A partir de là, les risques de confusion entre deux médicaments sont nombreux pour le pharmacien, mais aussi pour le malade. « Ces erreurs qui sont possibles peuvent être dramatiques pour la santé des patients », concluait Claude Le Pen.  

Ecoutez Claude Le Pen : « Il y a risque de confusion car le conditionnement du médicament à l'unité ne fait pas la différence pour le patient. Le risque est le même pour le pharmacien. C'est pour ça qu'en France, on y a toujours renoncé...» (entretien réalisé le 26/09/13)

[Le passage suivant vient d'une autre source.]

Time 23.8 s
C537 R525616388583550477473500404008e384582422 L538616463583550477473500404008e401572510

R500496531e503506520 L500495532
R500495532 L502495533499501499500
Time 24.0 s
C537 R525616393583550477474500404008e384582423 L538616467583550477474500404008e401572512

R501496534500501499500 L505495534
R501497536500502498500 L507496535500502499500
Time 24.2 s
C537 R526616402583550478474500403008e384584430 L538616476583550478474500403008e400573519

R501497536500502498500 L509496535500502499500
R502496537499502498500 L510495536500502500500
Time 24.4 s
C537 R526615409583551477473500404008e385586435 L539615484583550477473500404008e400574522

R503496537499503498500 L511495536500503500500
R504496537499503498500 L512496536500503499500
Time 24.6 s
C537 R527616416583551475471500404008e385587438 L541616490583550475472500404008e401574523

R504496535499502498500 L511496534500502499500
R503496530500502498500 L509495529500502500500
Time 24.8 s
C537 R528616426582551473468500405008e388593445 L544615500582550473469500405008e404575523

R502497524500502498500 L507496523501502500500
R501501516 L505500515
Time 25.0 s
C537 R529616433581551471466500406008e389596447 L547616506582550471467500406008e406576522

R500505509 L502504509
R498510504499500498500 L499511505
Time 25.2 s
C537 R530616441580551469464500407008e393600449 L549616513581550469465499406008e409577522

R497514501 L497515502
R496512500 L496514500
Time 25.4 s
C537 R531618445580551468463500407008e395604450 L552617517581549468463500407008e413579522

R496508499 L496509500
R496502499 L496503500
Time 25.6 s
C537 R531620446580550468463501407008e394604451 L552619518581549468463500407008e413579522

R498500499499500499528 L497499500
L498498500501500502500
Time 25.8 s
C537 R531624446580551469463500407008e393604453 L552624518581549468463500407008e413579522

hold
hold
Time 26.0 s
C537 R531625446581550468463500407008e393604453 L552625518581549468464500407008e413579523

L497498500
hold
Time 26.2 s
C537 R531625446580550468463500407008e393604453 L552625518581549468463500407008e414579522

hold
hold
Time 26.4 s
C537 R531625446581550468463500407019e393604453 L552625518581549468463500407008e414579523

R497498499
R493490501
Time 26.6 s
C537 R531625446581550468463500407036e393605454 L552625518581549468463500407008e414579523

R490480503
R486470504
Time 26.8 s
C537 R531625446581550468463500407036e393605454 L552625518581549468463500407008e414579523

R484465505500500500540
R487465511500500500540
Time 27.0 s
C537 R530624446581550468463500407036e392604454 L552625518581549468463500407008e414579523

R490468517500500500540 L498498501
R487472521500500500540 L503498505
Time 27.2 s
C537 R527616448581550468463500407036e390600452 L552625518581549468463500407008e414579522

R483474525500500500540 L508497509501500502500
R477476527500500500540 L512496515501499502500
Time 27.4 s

Un médicament sur deux n'est pas consommé
Pourtant, du côté des personnes favorables à la vente des médicaments à l'unité, on ressort toujours l'argument du rapport de l’Inspection Générale des Affaires Sociales 2005, qui montrait du doigt la dispensation du médicament en boîte. « Contrairement à d’autres pays, le France a choisi, pour des raisons sanitaires, que la délivrance du médicament ne soit pas limitée au nombre de comprimés prescrits et la taille des conditionnements est co-déterminée par l’administration et les industriels du médicament, expliquaient les auteurs. Et, compte tenu des mesures de tiers payant et de dispense d’avance des frais, le consommateur ignore souvent le montant de sa dépense. Ces divers phénomènes mis bout à bout, on peut estimer que près d’un médicament remboursé sur deux n’est pas pris. » Un gaspillage qui évidemment coûte cher à la collectivité puisque certains de ces médicaments sont remboursés par l’assurance maladie.
Enfin, de son côté, l’Agence du médicament estimait en 2007 qu’ « il serait souhaitable, dans la mesure du possible, d’évoluer vers un conditionnement unitaire pour toute spécialité pharmaceutique. » Pour l’Agence, cette mesure permettrait «  de limiter les erreurs médicamenteuses en contribuant à maintenir l’efficacité du traitement et de prévenir un risque toxique évitable. Les conditionnements unitaires présentent aussi de l’intérêt en termes d’économie de santé. » Mais, les arguments de l’Afssaps (ex ANSM) ne valaient que pour les établissements de santé. Or, Marisol Touraine va expérimenter prochainement le conditionnement unitaire en ville.